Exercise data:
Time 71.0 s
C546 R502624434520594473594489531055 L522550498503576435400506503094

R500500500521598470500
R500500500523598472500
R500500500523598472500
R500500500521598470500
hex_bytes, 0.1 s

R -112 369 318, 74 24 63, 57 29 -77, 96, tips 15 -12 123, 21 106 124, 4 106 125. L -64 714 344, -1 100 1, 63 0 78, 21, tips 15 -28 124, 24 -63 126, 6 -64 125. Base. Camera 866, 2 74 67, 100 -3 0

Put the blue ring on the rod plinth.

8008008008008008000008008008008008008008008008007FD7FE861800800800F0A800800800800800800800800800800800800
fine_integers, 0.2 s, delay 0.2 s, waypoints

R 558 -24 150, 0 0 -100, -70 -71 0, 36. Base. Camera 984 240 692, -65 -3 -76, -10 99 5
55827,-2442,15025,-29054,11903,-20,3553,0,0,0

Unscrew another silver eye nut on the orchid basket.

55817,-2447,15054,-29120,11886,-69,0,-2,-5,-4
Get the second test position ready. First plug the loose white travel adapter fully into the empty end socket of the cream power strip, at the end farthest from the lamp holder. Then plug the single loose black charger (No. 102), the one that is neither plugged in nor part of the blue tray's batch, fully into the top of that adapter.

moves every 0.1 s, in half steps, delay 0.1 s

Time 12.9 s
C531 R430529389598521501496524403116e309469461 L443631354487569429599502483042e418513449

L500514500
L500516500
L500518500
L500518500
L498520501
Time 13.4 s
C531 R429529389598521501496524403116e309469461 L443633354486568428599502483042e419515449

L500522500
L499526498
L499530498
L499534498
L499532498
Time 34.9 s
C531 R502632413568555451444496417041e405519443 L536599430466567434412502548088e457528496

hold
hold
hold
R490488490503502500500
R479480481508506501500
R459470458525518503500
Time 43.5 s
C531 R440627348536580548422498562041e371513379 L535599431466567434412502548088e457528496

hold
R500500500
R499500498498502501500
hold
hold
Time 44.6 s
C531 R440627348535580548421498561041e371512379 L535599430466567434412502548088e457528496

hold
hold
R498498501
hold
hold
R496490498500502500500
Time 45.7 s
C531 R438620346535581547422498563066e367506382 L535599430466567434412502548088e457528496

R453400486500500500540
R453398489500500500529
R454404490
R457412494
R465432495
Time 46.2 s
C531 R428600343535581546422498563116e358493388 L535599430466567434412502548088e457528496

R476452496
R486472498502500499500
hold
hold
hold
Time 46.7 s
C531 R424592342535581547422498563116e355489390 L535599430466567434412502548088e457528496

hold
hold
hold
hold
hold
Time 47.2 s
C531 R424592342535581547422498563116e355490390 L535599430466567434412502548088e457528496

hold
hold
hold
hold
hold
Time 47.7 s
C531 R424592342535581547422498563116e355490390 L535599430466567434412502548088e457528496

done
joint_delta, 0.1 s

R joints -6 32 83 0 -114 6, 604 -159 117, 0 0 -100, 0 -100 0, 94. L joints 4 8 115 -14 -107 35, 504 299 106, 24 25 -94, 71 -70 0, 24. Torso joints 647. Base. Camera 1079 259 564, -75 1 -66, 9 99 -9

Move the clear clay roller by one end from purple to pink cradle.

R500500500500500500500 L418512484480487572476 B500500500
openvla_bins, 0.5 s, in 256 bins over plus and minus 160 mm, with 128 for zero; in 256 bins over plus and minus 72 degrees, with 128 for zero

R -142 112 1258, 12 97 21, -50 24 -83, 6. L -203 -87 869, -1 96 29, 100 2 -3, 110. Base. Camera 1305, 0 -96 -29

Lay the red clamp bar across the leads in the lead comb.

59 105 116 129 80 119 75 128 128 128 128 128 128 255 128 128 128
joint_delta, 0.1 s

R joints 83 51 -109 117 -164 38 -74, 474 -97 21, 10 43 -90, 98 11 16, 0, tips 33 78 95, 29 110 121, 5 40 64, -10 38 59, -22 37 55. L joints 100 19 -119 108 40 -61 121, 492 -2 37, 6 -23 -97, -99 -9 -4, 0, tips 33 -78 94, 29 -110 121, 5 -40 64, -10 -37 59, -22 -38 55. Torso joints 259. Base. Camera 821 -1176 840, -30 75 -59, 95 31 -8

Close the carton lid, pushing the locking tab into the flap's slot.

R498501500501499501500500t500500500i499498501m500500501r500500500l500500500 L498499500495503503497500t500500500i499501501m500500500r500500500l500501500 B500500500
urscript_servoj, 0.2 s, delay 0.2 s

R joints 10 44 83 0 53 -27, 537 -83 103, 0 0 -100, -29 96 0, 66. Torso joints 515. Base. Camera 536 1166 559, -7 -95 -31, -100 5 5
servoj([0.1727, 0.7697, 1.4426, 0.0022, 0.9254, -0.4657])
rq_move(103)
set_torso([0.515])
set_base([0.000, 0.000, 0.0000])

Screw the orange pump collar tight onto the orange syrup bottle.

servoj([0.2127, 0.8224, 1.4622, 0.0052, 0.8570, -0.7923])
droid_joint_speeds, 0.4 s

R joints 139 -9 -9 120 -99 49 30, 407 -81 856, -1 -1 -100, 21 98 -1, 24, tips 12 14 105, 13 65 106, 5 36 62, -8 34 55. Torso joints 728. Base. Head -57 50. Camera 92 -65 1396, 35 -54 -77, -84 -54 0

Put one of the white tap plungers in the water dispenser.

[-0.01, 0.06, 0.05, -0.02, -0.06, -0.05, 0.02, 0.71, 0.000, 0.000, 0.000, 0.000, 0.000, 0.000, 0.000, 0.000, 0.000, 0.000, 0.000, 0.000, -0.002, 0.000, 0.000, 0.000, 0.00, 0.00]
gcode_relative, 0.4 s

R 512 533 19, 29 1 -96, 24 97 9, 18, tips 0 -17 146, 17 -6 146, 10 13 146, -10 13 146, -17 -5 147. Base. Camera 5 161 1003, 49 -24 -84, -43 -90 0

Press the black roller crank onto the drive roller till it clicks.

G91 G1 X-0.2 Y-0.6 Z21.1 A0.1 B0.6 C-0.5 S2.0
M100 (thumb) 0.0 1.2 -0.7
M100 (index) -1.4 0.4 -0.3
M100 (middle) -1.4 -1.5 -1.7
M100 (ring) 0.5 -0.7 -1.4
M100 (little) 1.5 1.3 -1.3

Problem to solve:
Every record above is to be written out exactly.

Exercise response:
Time 71.0 s
C546 R502624434520594473594489531055 L522550498503576435400506503094

R500500500521598470500
R500500500523598472500
R500500500523598472500
R500500500521598470500
hex_bytes, 0.1 s

R -112 369 318, 74 24 63, 57 29 -77, 96, tips 15 -12 123, 21 106 124, 4 106 125. L -64 714 344, -1 100 1, 63 0 78, 21, tips 15 -28 124, 24 -63 126, 6 -64 125. Base. Camera 866, 2 74 67, 100 -3 0

Put the blue ring on the rod plinth.

8008008008008008000008008008008008008008008008007FD7FE861800800800F0A800800800800800800800800800800800800
fine_integers, 0.2 s, delay 0.2 s, waypoints

R 558 -24 150, 0 0 -100, -70 -71 0, 36. Base. Camera 984 240 692, -65 -3 -76, -10 99 5
55827,-2442,15025,-29054,11903,-20,3553,0,0,0

Unscrew another silver eye nut on the orchid basket.

55817,-2447,15054,-29120,11886,-69,0,-2,-5,-4
Get the second test position ready. First plug the loose white travel adapter fully into the empty end socket of the cream power strip, at the end farthest from the lamp holder. Then plug the single loose black charger (No. 102), the one that is neither plugged in nor part of the blue tray's batch, fully into the top of that adapter.

moves every 0.1 s, in half steps, delay 0.1 s

Time 12.9 s
C531 R430529389598521501496524403116e309469461 L443631354487569429599502483042e418513449

L500514500
L500516500
L500518500
L500518500
L498520501
Time 13.4 s
C531 R429529389598521501496524403116e309469461 L443633354486568428599502483042e419515449

L500522500
L499526498
L499530498
L499534498
L499532498
Time 34.9 s
C531 R502632413568555451444496417041e405519443 L536599430466567434412502548088e457528496

hold
hold
hold
R490488490503502500500
R479480481508506501500
R459470458525518503500
Time 43.5 s
C531 R440627348536580548422498562041e371513379 L535599431466567434412502548088e457528496

hold
R500500500
R499500498498502501500
hold
hold
Time 44.6 s
C531 R440627348535580548421498561041e371512379 L535599430466567434412502548088e457528496

hold
hold
R498498501
hold
hold
R496490498500502500500
Time 45.7 s
C531 R438620346535581547422498563066e367506382 L535599430466567434412502548088e457528496

R453400486500500500540
R453398489500500500529
R454404490
R457412494
R465432495
Time 46.2 s
C531 R428600343535581546422498563116e358493388 L535599430466567434412502548088e457528496

R476452496
R486472498502500499500
hold
hold
hold
Time 46.7 s
C531 R424592342535581547422498563116e355489390 L535599430466567434412502548088e457528496

hold
hold
hold
hold
hold
Time 47.2 s
C531 R424592342535581547422498563116e355490390 L535599430466567434412502548088e457528496

hold
hold
hold
hold
hold
Time 47.7 s
C531 R424592342535581547422498563116e355490390 L535599430466567434412502548088e457528496

done
joint_delta, 0.1 s

R joints -6 32 83 0 -114 6, 604 -159 117, 0 0 -100, 0 -100 0, 94. L joints 4 8 115 -14 -107 35, 504 299 106, 24 25 -94, 71 -70 0, 24. Torso joints 647. Base. Camera 1079 259 564, -75 1 -66, 9 99 -9

Move the clear clay roller by one end from purple to pink cradle.

R500500500500500500500 L418512484480487572476 B500500500
openvla_bins, 0.5 s, in 256 bins over plus and minus 160 mm, with 128 for zero; in 256 bins over plus and minus 72 degrees, with 128 for zero

R -142 112 1258, 12 97 21, -50 24 -83, 6. L -203 -87 869, -1 96 29, 100 2 -3, 110. Base. Camera 1305, 0 -96 -29

Lay the red clamp bar across the leads in the lead comb.

59 105 116 129 80 119 75 128 128 128 128 128 128 255 128 128 128
joint_delta, 0.1 s

R joints 83 51 -109 117 -164 38 -74, 474 -97 21, 10 43 -90, 98 11 16, 0, tips 33 78 95, 29 110 121, 5 40 64, -10 38 59, -22 37 55. L joints 100 19 -119 108 40 -61 121, 492 -2 37, 6 -23 -97, -99 -9 -4, 0, tips 33 -78 94, 29 -110 121, 5 -40 64, -10 -37 59, -22 -38 55. Torso joints 259. Base. Camera 821 -1176 840, -30 75 -59, 95 31 -8

Close the carton lid, pushing the locking tab into the flap's slot.

R498501500501499501500500t500500500i499498501m500500501r500500500l500500500 L498499500495503503497500t500500500i499501501m500500500r500500500l500501500 B500500500
urscript_servoj, 0.2 s, delay 0.2 s

R joints 10 44 83 0 53 -27, 537 -83 103, 0 0 -100, -29 96 0, 66. Torso joints 515. Base. Camera 536 1166 559, -7 -95 -31, -100 5 5
servoj([0.1727, 0.7697, 1.4426, 0.0022, 0.9254, -0.4657])
rq_move(103)
set_torso([0.515])
set_base([0.000, 0.000, 0.0000])

Screw the orange pump collar tight onto the orange syrup bottle.

servoj([0.2127, 0.8224, 1.4622, 0.0052, 0.8570, -0.7923])
droid_joint_speeds, 0.4 s

R joints 139 -9 -9 120 -99 49 30, 407 -81 856, -1 -1 -100, 21 98 -1, 24, tips 12 14 105, 13 65 106, 5 36 62, -8 34 55. Torso joints 728. Base. Head -57 50. Camera 92 -65 1396, 35 -54 -77, -84 -54 0

Put one of the white tap plungers in the water dispenser.

[-0.01, 0.06, 0.05, -0.02, -0.06, -0.05, 0.02, 0.71, 0.000, 0.000, 0.000, 0.000, 0.000, 0.000, 0.000, 0.000, 0.000, 0.000, 0.000, 0.000, -0.002, 0.000, 0.000, 0.000, 0.00, 0.00]
gcode_relative, 0.4 s

R 512 533 19, 29 1 -96, 24 97 9, 18, tips 0 -17 146, 17 -6 146, 10 13 146, -10 13 146, -17 -5 147. Base. Camera 5 161 1003, 49 -24 -84, -43 -90 0

Press the black roller crank onto the drive roller till it clicks.

G91 G1 X-0.2 Y-0.6 Z21.1 A0.1 B0.6 C-0.5 S2.0
M100 (thumb) 0.0 1.2 -0.7
M100 (index) -1.4 0.4 -0.3
M100 (middle) -1.4 -1.5 -1.7
M100 (ring) 0.5 -0.7 -1.4
M100 (little) 1.5 1.3 -1.3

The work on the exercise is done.